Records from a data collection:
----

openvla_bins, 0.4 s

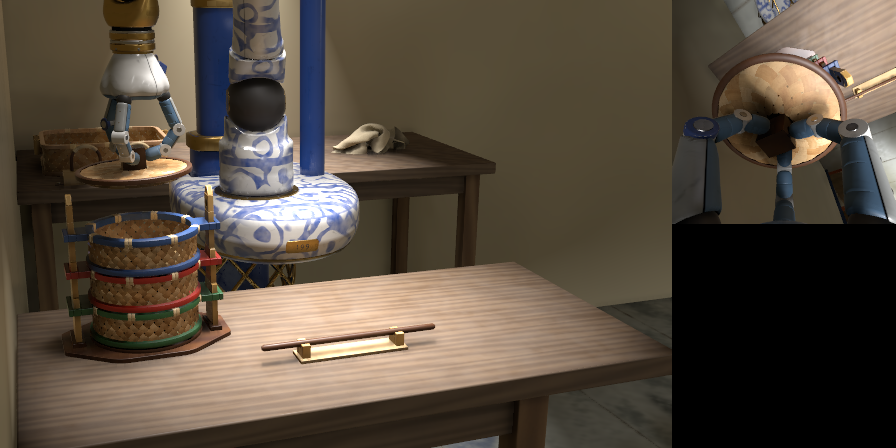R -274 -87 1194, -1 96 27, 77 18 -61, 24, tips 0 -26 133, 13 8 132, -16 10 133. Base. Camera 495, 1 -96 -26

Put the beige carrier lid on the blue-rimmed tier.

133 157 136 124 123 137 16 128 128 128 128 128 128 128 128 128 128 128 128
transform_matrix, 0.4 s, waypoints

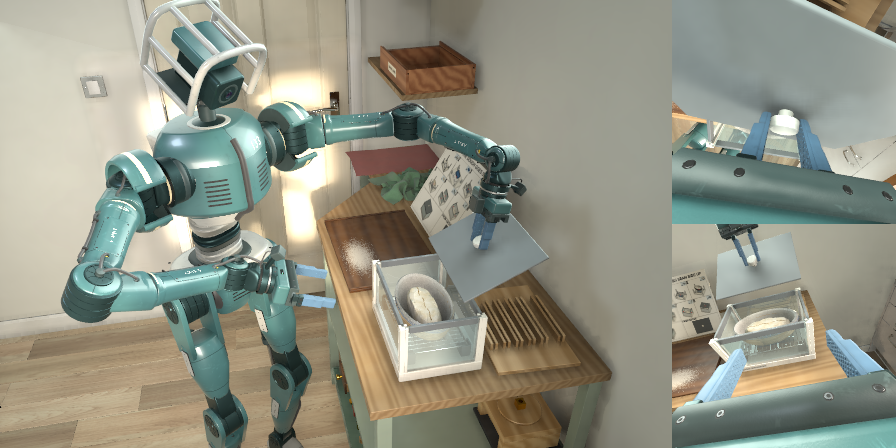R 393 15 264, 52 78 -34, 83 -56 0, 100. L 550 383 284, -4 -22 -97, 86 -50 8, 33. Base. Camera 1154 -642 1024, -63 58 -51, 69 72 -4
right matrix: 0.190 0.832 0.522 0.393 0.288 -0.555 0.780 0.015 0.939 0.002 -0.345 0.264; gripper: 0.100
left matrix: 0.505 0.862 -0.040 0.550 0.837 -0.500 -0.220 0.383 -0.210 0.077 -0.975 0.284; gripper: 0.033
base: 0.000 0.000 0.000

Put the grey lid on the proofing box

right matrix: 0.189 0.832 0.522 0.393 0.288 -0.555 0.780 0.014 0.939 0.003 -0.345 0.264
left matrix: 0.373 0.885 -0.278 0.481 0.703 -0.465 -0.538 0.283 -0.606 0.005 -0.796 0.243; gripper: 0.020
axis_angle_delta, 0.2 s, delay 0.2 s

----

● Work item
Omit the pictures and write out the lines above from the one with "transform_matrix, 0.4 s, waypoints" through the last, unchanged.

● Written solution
transform_matrix, 0.4 s, waypoints

R 393 15 264, 52 78 -34, 83 -56 0, 100. L 550 383 284, -4 -22 -97, 86 -50 8, 33. Base. Camera 1154 -642 1024, -63 58 -51, 69 72 -4
right matrix: 0.190 0.832 0.522 0.393 0.288 -0.555 0.780 0.015 0.939 0.002 -0.345 0.264; gripper: 0.100
left matrix: 0.505 0.862 -0.040 0.550 0.837 -0.500 -0.220 0.383 -0.210 0.077 -0.975 0.284; gripper: 0.033
base: 0.000 0.000 0.000

Put the grey lid on the proofing box

right matrix: 0.189 0.832 0.522 0.393 0.288 -0.555 0.780 0.014 0.939 0.003 -0.345 0.264
left matrix: 0.373 0.885 -0.278 0.481 0.703 -0.465 -0.538 0.283 -0.606 0.005 -0.796 0.243; gripper: 0.020
axis_angle_delta, 0.2 s, delay 0.2 s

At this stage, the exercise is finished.